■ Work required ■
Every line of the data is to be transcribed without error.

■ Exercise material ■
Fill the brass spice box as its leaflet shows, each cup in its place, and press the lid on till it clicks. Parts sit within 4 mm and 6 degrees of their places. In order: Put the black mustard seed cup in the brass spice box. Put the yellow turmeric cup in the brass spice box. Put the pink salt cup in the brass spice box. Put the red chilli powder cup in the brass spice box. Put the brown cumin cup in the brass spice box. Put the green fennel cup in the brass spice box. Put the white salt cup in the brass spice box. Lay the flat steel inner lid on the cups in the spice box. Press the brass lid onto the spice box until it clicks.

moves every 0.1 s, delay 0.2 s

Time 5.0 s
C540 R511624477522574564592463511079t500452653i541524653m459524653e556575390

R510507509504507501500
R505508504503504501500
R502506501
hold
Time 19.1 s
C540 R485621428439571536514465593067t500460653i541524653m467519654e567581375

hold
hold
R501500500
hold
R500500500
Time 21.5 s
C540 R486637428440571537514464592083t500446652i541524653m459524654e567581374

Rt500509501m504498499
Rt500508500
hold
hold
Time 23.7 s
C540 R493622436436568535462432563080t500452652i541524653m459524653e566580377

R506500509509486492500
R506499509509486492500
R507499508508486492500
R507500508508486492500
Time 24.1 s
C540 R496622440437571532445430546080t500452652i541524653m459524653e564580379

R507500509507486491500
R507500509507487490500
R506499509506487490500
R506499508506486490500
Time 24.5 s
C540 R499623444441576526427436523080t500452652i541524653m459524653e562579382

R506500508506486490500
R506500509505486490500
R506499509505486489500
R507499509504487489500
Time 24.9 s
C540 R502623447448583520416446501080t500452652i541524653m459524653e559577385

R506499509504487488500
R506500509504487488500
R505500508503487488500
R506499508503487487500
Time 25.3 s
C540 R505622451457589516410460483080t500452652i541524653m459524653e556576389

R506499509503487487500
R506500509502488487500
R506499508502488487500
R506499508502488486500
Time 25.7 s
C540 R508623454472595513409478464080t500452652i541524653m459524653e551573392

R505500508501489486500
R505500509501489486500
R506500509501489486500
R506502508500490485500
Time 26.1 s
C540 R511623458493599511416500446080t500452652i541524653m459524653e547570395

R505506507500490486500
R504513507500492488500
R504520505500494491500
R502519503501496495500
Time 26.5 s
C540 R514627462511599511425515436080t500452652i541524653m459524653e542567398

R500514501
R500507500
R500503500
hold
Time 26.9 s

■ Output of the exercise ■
Fill the brass spice box as its leaflet shows, each cup in its place, and press the lid on till it clicks. Parts sit within 4 mm and 6 degrees of their places. In order: Put the black mustard seed cup in the brass spice box. Put the yellow turmeric cup in the brass spice box. Put the pink salt cup in the brass spice box. Put the red chilli powder cup in the brass spice box. Put the brown cumin cup in the brass spice box. Put the green fennel cup in the brass spice box. Put the white salt cup in the brass spice box. Lay the flat steel inner lid on the cups in the spice box. Press the brass lid onto the spice box until it clicks.

moves every 0.1 s, delay 0.2 s

Time 5.0 s
C540 R511624477522574564592463511079t500452653i541524653m459524653e556575390

R510507509504507501500
R505508504503504501500
R502506501
hold
Time 19.1 s
C540 R485621428439571536514465593067t500460653i541524653m467519654e567581375

hold
hold
R501500500
hold
R500500500
Time 21.5 s
C540 R486637428440571537514464592083t500446652i541524653m459524654e567581374

Rt500509501m504498499
Rt500508500
hold
hold
Time 23.7 s
C540 R493622436436568535462432563080t500452652i541524653m459524653e566580377

R506500509509486492500
R506499509509486492500
R507499508508486492500
R507500508508486492500
Time 24.1 s
C540 R496622440437571532445430546080t500452652i541524653m459524653e564580379

R507500509507486491500
R507500509507487490500
R506499509506487490500
R506499508506486490500
Time 24.5 s
C540 R499623444441576526427436523080t500452652i541524653m459524653e562579382

R506500508506486490500
R506500509505486490500
R506499509505486489500
R507499509504487489500
Time 24.9 s
C540 R502623447448583520416446501080t500452652i541524653m459524653e559577385

R506499509504487488500
R506500509504487488500
R505500508503487488500
R506499508503487487500
Time 25.3 s
C540 R505622451457589516410460483080t500452652i541524653m459524653e556576389

R506499509503487487500
R506500509502488487500
R506499508502488487500
R506499508502488486500
Time 25.7 s
C540 R508623454472595513409478464080t500452652i541524653m459524653e551573392

R505500508501489486500
R505500509501489486500
R506500509501489486500
R506502508500490485500
Time 26.1 s
C540 R511623458493599511416500446080t500452652i541524653m459524653e547570395

R505506507500490486500
R504513507500492488500
R504520505500494491500
R502519503501496495500
Time 26.5 s
C540 R514627462511599511425515436080t500452652i541524653m459524653e542567398

R500514501
R500507500
R500503500
hold
Time 26.9 s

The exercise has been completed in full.